Intervention de Anne Bergantz

Séance en hémicycle du lundi 6 mars 2023 à 16h00
Garantir le respect du droit à l'image des enfants — Discussion générale

Photo issue du site de l'Assemblée nationale ou de WikipediaAnne Bergantz :

Il y a quarante-huit heures, se tenait la Journée mondiale contre l'obésité et nous célébrons aujourd'hui la Journée européenne de l'orthophonie. Ces deux thématiques vous semblent peut-être diamétralement opposées. Pourtant, elles sont liées à deux des séquelles dont peuvent souffrir les enfants exposés très précocement, et surtout trop intensément, aux écrans. Beaucoup l'ont rappelé en commission. Mais il faut marteler ce message : la surexposition aux écrans chez les tout-petits peut entraîner des troubles sévères du développement et des difficultés physiques et psychiques importantes, dont voici une liste non exhaustive : ralentissement de l'apprentissage, problèmes de concentration et de mémorisation, troubles de l'attention, retard dans l'acquisition du langage, troubles cognitifs, troubles du sommeil, difficultés à maîtriser ses émotions, alimentation déstructurée ou encore manque de sociabilité. On pourrait ajouter d'autres effets collatéraux, comme la hausse du nombre d'otites et les acouphènes dus au port continu des écouteurs ou d'un casque durant les visionnages.

Il faut surtout bien comprendre qu'en cas de surexposition, l'écran se substitue aux interactions riches et variées que l'enfant devrait avoir avec son entourage, notamment ses parents, interactions qui, pourtant, doivent lui permettre de développer son langage, sa motricité manuelle et ses capacités d'attention et de maîtriser ses émotions. La surexposition des enfants aux écrans devient très préoccupante et la traiter est absolument essentiel. Je remercie notre collègue, Caroline Janvier, de nous donner l'occasion de légiférer sur cette question. Sa proposition de loi n'est pas technophobe. Comme elle l'a rappelé à plusieurs reprises en commission, le numérique fait partie de notre quotidien. C'est une évidence et c'est pour cela que le chantier semble colossal.

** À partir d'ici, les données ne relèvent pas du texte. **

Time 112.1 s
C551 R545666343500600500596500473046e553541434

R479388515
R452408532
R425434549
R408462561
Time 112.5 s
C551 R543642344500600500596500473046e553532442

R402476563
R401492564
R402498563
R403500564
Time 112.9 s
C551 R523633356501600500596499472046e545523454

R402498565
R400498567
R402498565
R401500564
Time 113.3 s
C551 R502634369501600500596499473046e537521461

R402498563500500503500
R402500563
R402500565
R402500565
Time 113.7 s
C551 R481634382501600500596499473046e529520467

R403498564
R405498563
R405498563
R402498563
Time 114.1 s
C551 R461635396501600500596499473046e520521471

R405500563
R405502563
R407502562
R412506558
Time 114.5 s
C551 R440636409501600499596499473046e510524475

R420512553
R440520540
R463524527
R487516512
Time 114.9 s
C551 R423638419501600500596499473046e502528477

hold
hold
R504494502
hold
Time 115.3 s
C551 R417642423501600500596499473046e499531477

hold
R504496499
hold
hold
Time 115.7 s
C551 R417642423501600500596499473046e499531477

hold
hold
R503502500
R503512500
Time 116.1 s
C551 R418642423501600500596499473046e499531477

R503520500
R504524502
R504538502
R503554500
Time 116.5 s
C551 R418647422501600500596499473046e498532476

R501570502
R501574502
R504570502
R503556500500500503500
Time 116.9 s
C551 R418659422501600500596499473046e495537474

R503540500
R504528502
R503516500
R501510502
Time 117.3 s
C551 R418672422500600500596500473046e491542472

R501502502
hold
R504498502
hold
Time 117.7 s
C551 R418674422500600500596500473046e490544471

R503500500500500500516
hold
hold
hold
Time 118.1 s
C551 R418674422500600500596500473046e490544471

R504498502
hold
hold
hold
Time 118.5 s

Nous ne pouvons pas faire abstraction de la réalité – les écrans font partie de nos vies, de l'équipement des familles et nous ne pourrions travailler sans eux.

Mais, chez les enfants, cette situation se traduit par une consommation d'écrans que l'on peut qualifier d'alarmante : 68 % des enfants âgés de moins de 2 ans regardent la télévision tous les jours ; 26 % des nourrissons utilisent des smartphones et des tablettes pendant une heure par jour et c'est 38 % chez les enfants de plus de 4 ans ; 30 % des enfants de moins de 3 ans et 15 % de ceux de moins de 1 an mangent devant un écran. Nous n'avons donc pas tous un usage raisonné et raisonnable du numérique et il faut faire passer un message : la surexposition des tout-petits aux écrans est toxique pour leur développement. C'est une question de santé publique.

Dans une tribune publiée dans Le Monde en 2017, déjà, des professionnels alertaient : à 3 ans, de très jeunes enfants stimulés principalement par les écrans « ne nous regardent pas quand on s'adresse à eux, ne communiquent pas, ne parlent pas, ne recherchent pas les autres, sont très agités ou très passifs ». Les troubles les plus graves ressemblent à ceux du spectre autistique et ils sont réversibles si on limite ou supprime les écrans.

Comment faire ? Le défi est immense. Il est prioritaire de mettre l'accent, comme le propose ce texte, sur les campagnes de prévention, la bonne information des parents et leur accompagnement. En outre, ces derniers doivent comprendre que leur propre usage des écrans perturbe leur communication avec leurs enfants. Quel pourrait être le principal message à leur destination ainsi qu'à celle des professionnels au contact des jeunes enfants ? Peut-être qu'un écran n'est ni un jouet, ni une baby-sitter.

Enfin, il faut trouver le bon équilibre car tout excès nuit. Si, à partir de 4 ans, on préconise un usage modéré, voire très modéré, des écrans, avant 3 ans, le message qui fait consensus est très clair : c'est zéro écran. Adopter la règle du zéro écran avant 3 ans, c'est donner à l'enfant la capacité et la possibilité de découvrir, de se développer, de grandir et de s'épanouir. Le numérique pourra faire son apparition, mais plus tard.

Cette proposition de loi est au service d'une politique de prévention ambitieuse que le groupe Démocrate (MODEM et indépendants) soutiendra et qu'il propose d'enrichir de ses amendements.